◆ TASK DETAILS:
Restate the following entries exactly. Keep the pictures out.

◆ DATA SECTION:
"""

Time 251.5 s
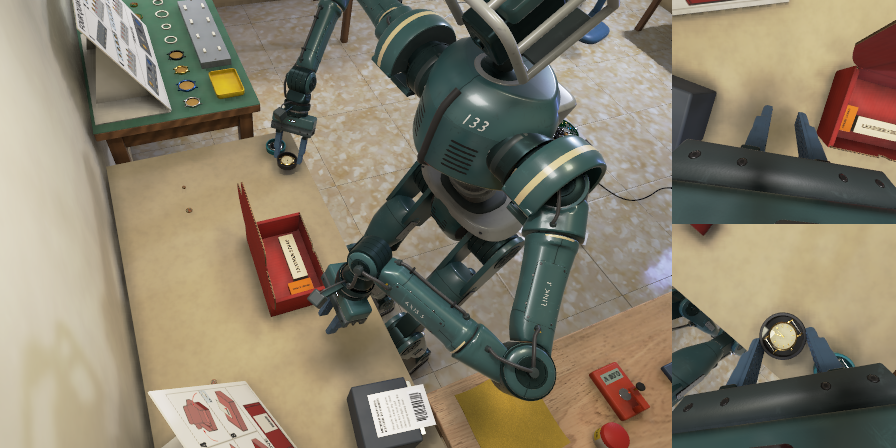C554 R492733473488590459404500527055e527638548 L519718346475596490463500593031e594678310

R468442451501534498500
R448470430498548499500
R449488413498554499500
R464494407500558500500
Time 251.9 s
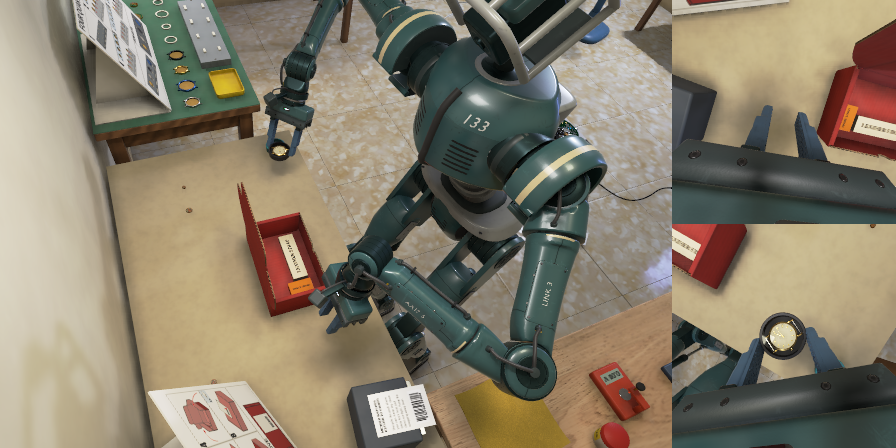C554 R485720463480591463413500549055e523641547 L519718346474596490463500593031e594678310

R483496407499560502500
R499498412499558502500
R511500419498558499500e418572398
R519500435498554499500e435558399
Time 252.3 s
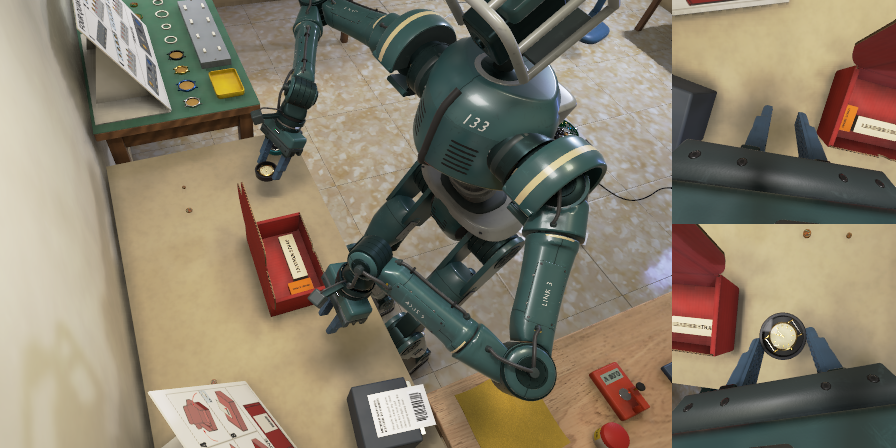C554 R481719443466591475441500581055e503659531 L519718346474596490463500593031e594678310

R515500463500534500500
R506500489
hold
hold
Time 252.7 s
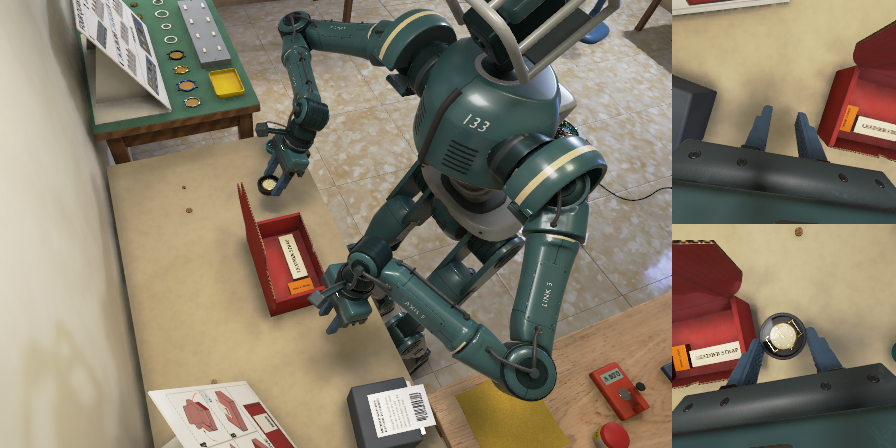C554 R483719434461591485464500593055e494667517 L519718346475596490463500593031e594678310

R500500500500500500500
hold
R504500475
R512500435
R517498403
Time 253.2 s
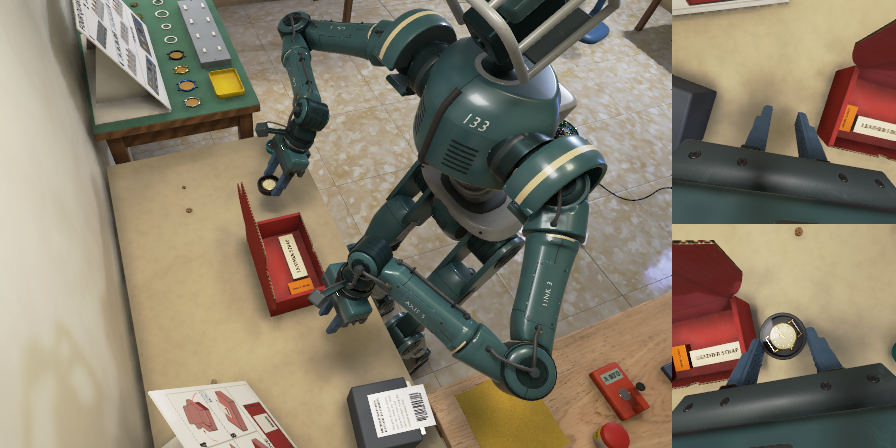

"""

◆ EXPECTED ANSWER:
Time 251.5 s
C554 R492733473488590459404500527055e527638548 L519718346475596490463500593031e594678310

R468442451501534498500
R448470430498548499500
R449488413498554499500
R464494407500558500500
Time 251.9 s
C554 R485720463480591463413500549055e523641547 L519718346474596490463500593031e594678310

R483496407499560502500
R499498412499558502500
R511500419498558499500e418572398
R519500435498554499500e435558399
Time 252.3 s
C554 R481719443466591475441500581055e503659531 L519718346474596490463500593031e594678310

R515500463500534500500
R506500489
hold
hold
Time 252.7 s
C554 R483719434461591485464500593055e494667517 L519718346475596490463500593031e594678310

R500500500500500500500
hold
R504500475
R512500435
R517498403
Time 253.2 s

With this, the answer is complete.